令嬢の冒険 後編
只今街路から離れ、簡素な家が立ち並ぶエリアを歩いてます。
私は屋根を伝い飛んでます。
何故なら路面には・・・・・・私は何も見ていない。
(おっと、目的地に着いたようです)
大きめの建物だ。個人宅には見えない。
降り立ち中に入ると複数の子供がいる。みな草臥れた服を着てる。
(……孤児院でしょうか?)
奥から簡素なワンピースにエプロンをした女性が現れ少年を見て、驚いて問いかける。
「ルイス!その怪我はどうしたの!?」
「ちょっと転んだだけだよ。マーゴさん」
少年はルイスと言うようだ。決まり悪そうに答える。
(マーゴさんという女性は職員の方でしょうか?)
ひとりの少女が私を見て問う。
「ルイス!そのカラスなーに?」
「あぁ拾ったんだ」
別の子が問う。
「食べるの?」
(?!)
「食べないよ。ちょっとこいつに助けられたから食い物やりたいんだ。 残飯とかないかな?」
(?!?!)
「カラスに助けられた?まぁいいわ先に手当てしましょう」
◇◆◇◆◇
(私は今試練に晒されています)
目の前に広がる色とりどりの野菜くず達。
一応洗ってくれたようだが黴臭い。
肉類がないだけましでしょうか?
「こんな物しかなくて悪いな」
残飯の前で固まる私に、手当てして戻って来た少年が親しげに詫びます。
しばし残飯と睨み合う。
(・・・ふぅ・・・ルイス君の気持ちです。食べましょう)
もそもそと残飯を食べながら施設を観察します。
子供はみな草臥れた服を着て、痩せている。
風呂にも入っていないようで不潔っぽい。
職員さんはマーゴさんともう一人女性職員がいるだけ。
随分貧しいようだ。
(・・・この施設の運営はどうなっているのでしょう。 うーん・・・マーゴさんに聞いてみましょうか?)
カラスだから話そうと思えば話せます。
さすがに不気味かな?両親に相談して後日ちゃんと視察に来よう。
貴族令嬢として慈善活動するのは悪くないはずだ。
・・・5歳児がすることではないだろうが、と考えていたらルイス君が妹さんの様子を見に行くようだ。
私も着いて行く。
「サラ、起きてるか?」
熱を出した少女が寝てる。 サラというようだ。
辛そうな寝息だ。 頬は窶れてる。
藁の寝具で寝てる。
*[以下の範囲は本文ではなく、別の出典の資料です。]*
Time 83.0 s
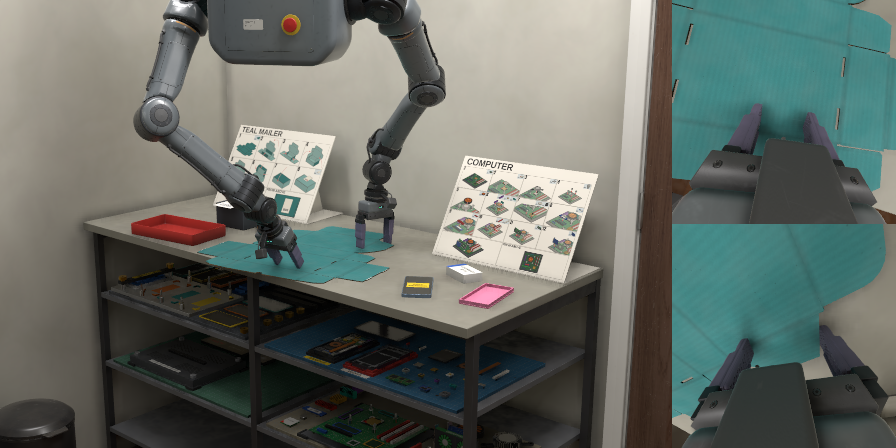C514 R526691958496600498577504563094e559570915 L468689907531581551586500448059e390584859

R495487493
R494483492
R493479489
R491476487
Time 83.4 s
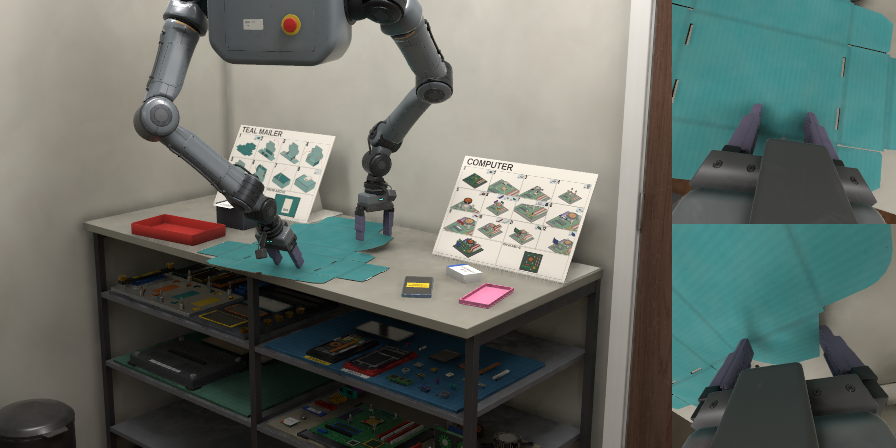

この世界では一般的なものなのだろうが、自宅の寝具を提供したくなる。
ルイス君の横顔は悲しげだ。
(・・・・・・一度屋敷に帰りましょう)
◇◆◇◆◇
一旦屋敷に帰り金貨とポーションを持って舞い戻る。
「どうしたんだ?!これ!!」
「まったく、どこで盗ってきたのかしら…」
ルイス君が嬉しそうに、マーゴさんが困ったように言う。
(お家のお金くすねました)
「ヌスンダンジャナイ、ダイジョブ」
嘘をつくときは目を見て堂々と!
「「?!」」
「サラヲイシャニミセル、クスリカウ」
「「喋った?!」」
「マーゴ、ココノコトオシエテ」
この孤児院について教えて貰った。
どうやらここの資金元は我が家だった。
少しずつ予算が減り、困窮したようだ。
屋敷に帰ると金貨とポーションをどうしたか問い詰められた。
カラスが欲しがったからあげちゃった、と話し叱られた。
後日、慈善活動について調べたら横領が見つかって誉められたのでプラマイゼロです。